Встало солнце над морем, и мы корабли вдалеке увидали. Они надвинулись, словно морской туман, и извергли на берег юных своих ратоборцев. Меж ними стоял их вождь, как олень среди стада. Щит его обит золотом, и величаво ступал властитель копий. Он двигался к Сельме, за ним - его тысячи.
"Поди с песнею мира, - молвил Фингал, - поди, Уллин, к королю мечей. Скажи ему, что могучи мы в битве и неисчислимы тени врагов наших. Но славны те, кто в чертогах моих пировал!
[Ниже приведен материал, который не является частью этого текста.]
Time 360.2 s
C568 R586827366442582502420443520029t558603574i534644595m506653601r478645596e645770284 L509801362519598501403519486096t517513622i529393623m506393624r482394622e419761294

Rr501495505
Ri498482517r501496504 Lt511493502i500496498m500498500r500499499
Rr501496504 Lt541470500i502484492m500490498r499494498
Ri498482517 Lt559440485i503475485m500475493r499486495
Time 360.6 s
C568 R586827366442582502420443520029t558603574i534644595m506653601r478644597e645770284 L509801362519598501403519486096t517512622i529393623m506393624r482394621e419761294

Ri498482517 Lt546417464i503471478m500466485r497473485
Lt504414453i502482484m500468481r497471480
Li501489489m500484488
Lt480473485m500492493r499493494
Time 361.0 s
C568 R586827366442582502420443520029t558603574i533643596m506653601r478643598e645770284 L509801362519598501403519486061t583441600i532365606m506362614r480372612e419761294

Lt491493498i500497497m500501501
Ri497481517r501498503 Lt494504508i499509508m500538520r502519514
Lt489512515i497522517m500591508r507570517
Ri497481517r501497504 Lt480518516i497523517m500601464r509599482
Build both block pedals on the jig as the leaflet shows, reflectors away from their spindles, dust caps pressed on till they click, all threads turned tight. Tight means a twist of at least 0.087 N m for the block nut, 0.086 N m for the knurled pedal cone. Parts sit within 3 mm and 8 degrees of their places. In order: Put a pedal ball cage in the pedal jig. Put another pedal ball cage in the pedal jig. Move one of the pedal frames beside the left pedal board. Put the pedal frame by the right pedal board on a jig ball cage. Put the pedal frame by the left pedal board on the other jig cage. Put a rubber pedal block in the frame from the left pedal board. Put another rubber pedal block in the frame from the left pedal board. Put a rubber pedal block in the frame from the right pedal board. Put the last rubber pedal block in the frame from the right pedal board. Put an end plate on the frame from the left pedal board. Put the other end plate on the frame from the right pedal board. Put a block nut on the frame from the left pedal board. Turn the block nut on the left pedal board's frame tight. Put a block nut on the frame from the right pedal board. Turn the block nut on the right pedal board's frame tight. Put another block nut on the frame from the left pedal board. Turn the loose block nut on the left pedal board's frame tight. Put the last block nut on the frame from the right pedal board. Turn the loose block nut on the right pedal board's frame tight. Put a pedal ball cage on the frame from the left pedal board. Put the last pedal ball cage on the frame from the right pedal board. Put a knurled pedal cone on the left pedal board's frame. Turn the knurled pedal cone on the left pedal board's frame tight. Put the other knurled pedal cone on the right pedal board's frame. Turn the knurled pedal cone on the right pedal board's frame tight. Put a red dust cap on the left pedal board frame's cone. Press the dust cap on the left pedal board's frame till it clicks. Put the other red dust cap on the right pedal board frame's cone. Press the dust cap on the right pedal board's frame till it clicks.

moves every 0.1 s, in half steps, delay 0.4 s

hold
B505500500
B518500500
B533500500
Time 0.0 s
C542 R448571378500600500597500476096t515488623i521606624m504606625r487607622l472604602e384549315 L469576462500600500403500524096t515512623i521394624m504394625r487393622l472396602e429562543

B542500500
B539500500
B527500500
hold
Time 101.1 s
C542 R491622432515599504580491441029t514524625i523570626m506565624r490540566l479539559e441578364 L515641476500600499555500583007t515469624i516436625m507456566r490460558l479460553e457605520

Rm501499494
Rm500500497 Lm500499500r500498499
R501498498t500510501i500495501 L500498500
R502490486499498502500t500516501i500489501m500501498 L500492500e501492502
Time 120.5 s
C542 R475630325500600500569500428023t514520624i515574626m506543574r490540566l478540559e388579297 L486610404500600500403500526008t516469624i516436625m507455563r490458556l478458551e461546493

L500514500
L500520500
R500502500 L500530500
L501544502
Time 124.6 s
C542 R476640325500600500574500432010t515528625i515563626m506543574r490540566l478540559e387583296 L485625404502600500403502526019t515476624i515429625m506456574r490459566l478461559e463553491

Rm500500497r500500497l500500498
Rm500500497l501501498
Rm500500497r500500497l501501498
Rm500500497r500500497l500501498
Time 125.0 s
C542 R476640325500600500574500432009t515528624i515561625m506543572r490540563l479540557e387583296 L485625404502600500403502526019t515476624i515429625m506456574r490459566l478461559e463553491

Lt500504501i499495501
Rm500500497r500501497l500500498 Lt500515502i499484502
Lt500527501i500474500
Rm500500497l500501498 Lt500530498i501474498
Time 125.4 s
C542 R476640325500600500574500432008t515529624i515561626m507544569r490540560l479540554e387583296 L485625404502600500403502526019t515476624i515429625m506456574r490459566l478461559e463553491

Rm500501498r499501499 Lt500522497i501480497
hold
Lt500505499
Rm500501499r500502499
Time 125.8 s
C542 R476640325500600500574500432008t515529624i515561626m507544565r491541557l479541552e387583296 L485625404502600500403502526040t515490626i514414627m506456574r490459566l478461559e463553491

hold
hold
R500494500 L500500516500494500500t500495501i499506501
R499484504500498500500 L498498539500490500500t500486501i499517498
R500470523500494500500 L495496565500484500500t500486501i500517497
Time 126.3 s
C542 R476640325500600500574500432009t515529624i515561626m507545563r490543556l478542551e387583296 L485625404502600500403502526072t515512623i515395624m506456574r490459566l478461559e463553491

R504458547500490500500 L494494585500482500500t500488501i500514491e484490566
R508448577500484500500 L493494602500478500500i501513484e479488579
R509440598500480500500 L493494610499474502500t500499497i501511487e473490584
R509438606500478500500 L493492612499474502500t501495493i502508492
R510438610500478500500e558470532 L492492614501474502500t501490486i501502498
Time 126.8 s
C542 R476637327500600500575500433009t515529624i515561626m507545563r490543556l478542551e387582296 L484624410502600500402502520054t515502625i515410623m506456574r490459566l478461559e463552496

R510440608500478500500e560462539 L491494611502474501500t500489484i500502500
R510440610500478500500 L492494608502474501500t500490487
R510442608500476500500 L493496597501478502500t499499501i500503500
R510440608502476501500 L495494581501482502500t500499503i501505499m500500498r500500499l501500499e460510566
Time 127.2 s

Они показывают в дальних странах оружие моих праотцев,** сыны чужеземцев дивятся и благословляют друзей племени Морвена, ибо слава наших имен далеко простерлась и властители мира трепещут среди своего народа".
** У древних шотландцев был обычай меняться оружием со своими гостями, и это оружие долго сохранялось в разных семействах как памятник дружбы, существовавшей между их предками.
Уллин пошел с песнею. Фингал на копье оперся, он видел врага могучего в бранных доспехах и благословил чужеземца.
"Сколь величаво ты шествуешь, сын океана!
– молвил король лесистого Морвена.
– Меч на бедре твоем - луч могущества, копье твое - ель, что с бурями спорит. Изменчивый лик луны не шире щита твоего. Румяно лицо твое юное, вьются мягкие кудри. Но это дерево может пасть, и память о нем погибнет. Дочь далекой земли будет в тоске смотреть на зыбучее море; дети скажут: "Мы видим корабль, может быть, то король Балклуты". Слезы польются из глаз их матери. Думы ее будут о том, кто почиет в Морвене".